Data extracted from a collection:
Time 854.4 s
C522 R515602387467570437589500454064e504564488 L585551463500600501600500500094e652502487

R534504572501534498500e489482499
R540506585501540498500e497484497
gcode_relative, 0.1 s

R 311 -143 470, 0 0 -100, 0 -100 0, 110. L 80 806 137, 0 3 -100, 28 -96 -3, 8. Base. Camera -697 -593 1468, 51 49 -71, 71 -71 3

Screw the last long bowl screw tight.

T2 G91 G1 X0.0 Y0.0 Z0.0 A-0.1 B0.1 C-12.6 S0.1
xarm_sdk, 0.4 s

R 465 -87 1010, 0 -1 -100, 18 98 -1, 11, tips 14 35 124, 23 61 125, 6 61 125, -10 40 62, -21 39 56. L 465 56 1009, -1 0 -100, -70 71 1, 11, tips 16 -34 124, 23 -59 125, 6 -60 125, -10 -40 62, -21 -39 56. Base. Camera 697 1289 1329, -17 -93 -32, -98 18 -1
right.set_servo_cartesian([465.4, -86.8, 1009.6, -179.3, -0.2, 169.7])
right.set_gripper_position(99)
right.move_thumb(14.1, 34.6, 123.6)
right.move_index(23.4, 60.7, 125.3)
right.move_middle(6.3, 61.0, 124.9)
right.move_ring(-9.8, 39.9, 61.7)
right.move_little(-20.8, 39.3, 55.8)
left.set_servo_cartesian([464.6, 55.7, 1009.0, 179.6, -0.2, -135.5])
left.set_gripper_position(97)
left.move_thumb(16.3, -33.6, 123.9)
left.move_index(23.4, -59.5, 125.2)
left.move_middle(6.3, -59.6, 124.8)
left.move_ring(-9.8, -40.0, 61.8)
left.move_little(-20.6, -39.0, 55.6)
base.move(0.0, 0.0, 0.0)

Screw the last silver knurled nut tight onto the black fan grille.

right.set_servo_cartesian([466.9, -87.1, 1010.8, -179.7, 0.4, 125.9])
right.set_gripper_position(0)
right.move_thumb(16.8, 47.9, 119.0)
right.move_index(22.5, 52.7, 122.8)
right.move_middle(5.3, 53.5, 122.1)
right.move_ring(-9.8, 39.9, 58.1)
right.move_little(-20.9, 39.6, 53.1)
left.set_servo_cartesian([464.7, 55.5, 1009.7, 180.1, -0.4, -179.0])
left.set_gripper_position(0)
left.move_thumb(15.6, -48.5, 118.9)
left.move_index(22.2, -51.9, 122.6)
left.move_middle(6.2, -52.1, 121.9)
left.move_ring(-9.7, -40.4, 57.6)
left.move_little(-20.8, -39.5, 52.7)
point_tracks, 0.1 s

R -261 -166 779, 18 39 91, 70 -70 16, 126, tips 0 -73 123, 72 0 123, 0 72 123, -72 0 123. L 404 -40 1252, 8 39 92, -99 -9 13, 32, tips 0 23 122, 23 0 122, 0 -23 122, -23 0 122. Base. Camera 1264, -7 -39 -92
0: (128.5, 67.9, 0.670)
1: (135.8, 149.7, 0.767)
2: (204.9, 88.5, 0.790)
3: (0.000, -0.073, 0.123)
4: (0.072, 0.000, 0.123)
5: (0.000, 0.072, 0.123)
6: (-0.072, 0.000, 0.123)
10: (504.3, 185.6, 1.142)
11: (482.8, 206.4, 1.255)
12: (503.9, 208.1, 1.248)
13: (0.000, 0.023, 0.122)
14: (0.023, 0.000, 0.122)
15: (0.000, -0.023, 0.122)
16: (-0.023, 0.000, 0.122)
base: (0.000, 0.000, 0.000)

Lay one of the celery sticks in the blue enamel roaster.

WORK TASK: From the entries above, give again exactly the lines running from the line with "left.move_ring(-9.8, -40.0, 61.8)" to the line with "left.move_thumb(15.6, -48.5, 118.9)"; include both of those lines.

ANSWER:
left.move_ring(-9.8, -40.0, 61.8)
left.move_little(-20.6, -39.0, 55.6)
base.move(0.0, 0.0, 0.0)

Screw the last silver knurled nut tight onto the black fan grille.

right.set_servo_cartesian([466.9, -87.1, 1010.8, -179.7, 0.4, 125.9])
right.set_gripper_position(0)
right.move_thumb(16.8, 47.9, 119.0)
right.move_index(22.5, 52.7, 122.8)
right.move_middle(5.3, 53.5, 122.1)
right.move_ring(-9.8, 39.9, 58.1)
right.move_little(-20.9, 39.6, 53.1)
left.set_servo_cartesian([464.7, 55.5, 1009.7, 180.1, -0.4, -179.0])
left.set_gripper_position(0)
left.move_thumb(15.6, -48.5, 118.9)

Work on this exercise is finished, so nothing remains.